If the overall neck diameter (case wall thickness x2 + bullet diameter) = .314", then for .002" neck tension, you want a .312" bushing.

All well and good so far.



However,,



if your rifle is a standard chamber, and you have not turned your case necks to a 3/4 clean up of the neck to uniform the wall thickness you are wasting your money on bushing dies.

In a standard chamber you may get some benefit from using bushing dies if you clean the neck.

You only really see benefits of using bushing dies with tight neck (fitted neck) chambers which are predominatly custom rifle / rebarrelled rifle territory.
 
thanks for the info.. some useful stuff there.

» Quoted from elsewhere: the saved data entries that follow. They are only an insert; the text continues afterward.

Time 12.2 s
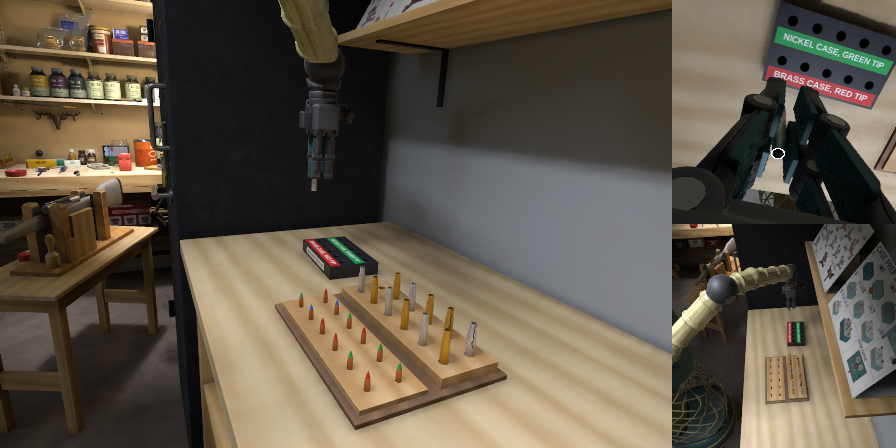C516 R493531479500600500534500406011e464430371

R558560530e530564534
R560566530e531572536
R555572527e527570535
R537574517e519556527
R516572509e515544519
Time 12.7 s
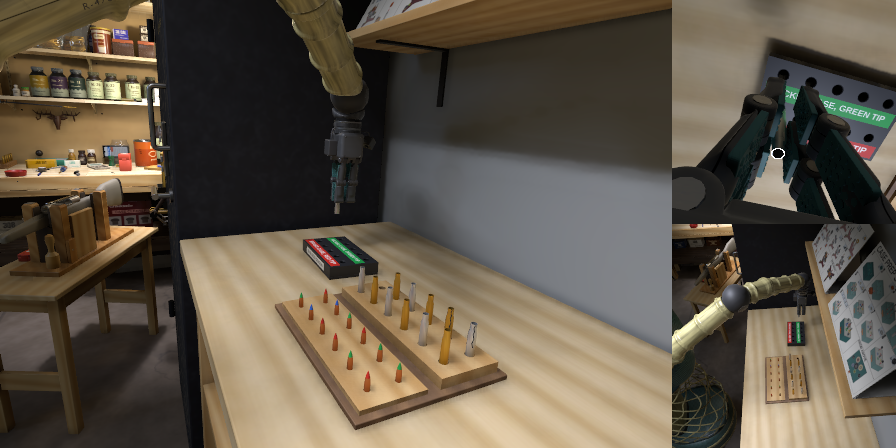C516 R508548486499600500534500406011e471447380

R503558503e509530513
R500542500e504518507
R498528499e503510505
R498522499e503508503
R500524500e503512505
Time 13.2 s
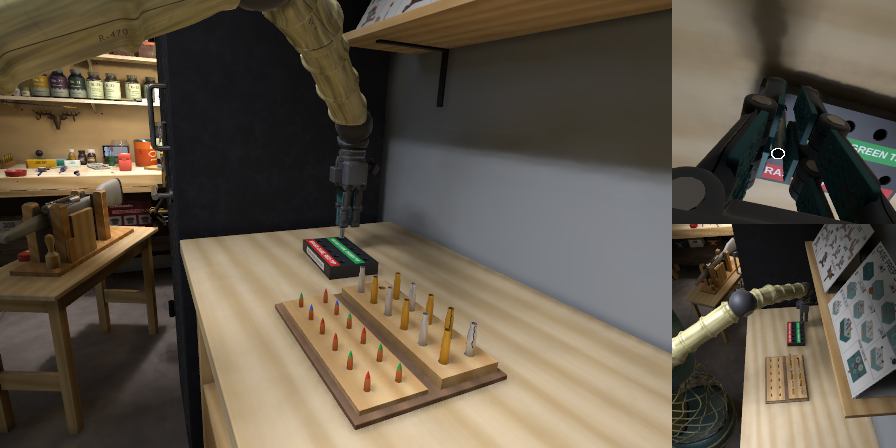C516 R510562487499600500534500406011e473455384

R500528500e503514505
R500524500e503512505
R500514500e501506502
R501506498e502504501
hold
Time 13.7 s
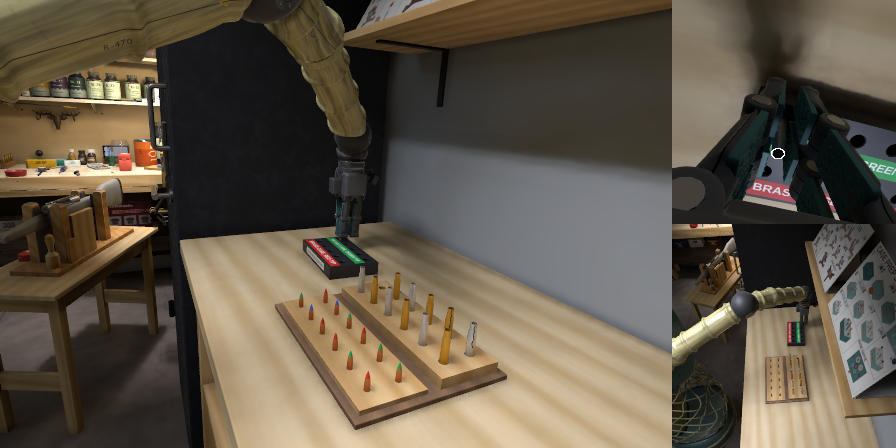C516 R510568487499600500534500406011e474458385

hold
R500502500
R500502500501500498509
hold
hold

Reasons ive been looking at the neck tension is because it should increase case life and also i have noticed with conventionally sized cases (using an expander) that when seating the bullets, some require more pressure than others.. I was hoping that using neck bushings without an expander ball may reduce this. Ive had my cases checked, they came back at around 1 thou runout, i thought with those results, it would be fine to go ahead with neck tensioning?

Cheers
 
.001" runout from brass that hasnt been prepped in any way and from (I am guessing) a standard chamber is good.

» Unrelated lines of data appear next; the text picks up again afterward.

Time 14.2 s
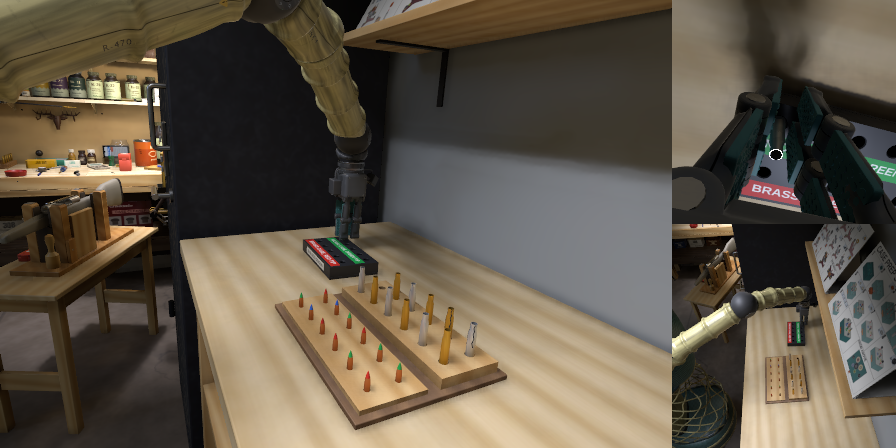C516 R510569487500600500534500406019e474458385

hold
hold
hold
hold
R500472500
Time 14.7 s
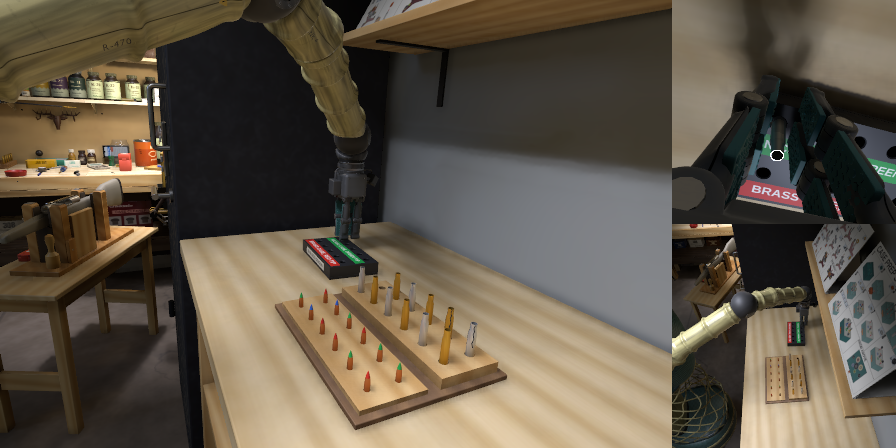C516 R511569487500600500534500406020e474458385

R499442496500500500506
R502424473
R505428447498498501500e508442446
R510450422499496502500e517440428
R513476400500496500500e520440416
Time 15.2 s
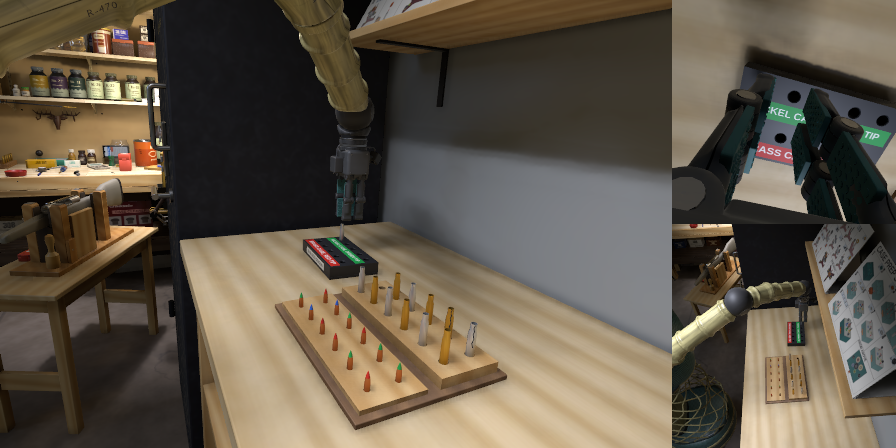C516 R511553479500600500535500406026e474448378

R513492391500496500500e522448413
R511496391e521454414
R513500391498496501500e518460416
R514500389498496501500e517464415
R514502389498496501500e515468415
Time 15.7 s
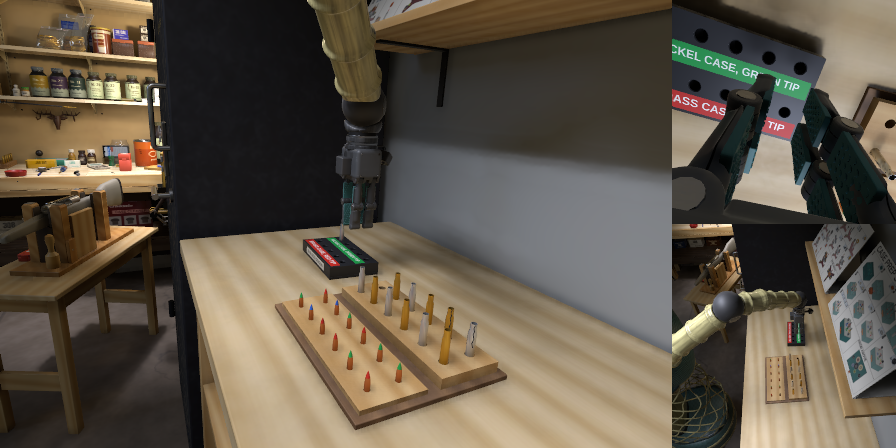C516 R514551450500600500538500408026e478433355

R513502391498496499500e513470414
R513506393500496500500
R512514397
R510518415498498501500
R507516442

Personally, I do not thing expander balls are necessary - I grind down or remove them in my own dies.

If a case neck gets damaged - I have a tool to bring them back to uniform size.

Be interested to hear what accuracy you are getting at the moment, before you change anything.
 
redmist.. with the load at the moment im getting 0.75MOA average. The ES is more of the issue which is between 30 and 50fps. Ive been having pretty good results of vertical spread at extended ranges of less than 0.6 MOA at 500yds.
 
...Redding are now recommending a tension of 1 thou.

A recommendation I followed and am now having to return the bush for one 3th less than the OD of a loaded round. 1th neck tension and the bullet just dropped inside the brass :mad:.

Ignore Redding and get -0.003"
 
Your ES is a little high for long range - although we are talking a stalking rifle not a dedicated range gun....


Most of my loads are low teens or single digit ES.


You have to weigh cases, weigh charges - exactly the same, trim all cases to exact same length, etc etc to get to this level of consistancy (or be lucky).
 
cheers redmist.. my cases are batched and are all within a few grains if i remember rightly.. i trim to SAAMI spec also hence why im thinking that neck tension may reduce ES. Im getting around 0.5MOA vertical spread out to 500yds with that ES.
 
Remember ES only tells you the difference between the fasted and slowest shot in the batch of shots measured. Nothing else. Standard Deviation is what to look at, a SD of sub 10ft per sec is a useful target to aim at.

Regards JCS
 
Ben

Although it's not cheap, I suggest you get a range of bushings. Your calculations look spot on and I am nominally applying 3 thou of tension, but my necks vary a bit. I had been using a .269 bushing for the final pass on my .243 brass, but found some necks were loose, so I just ran the brass through again with the next bushing down.

The following article is worth a read: http://riflemansjournal.blogspot.com/2010/04/reloading-two-step-sizing-and.html

Regards JCS


I recently went this route on .260 and followed John's advice. Saves a lot of hassle when changing brass, for example my Lapua brass is 6 thou thicker than the Nosler custom.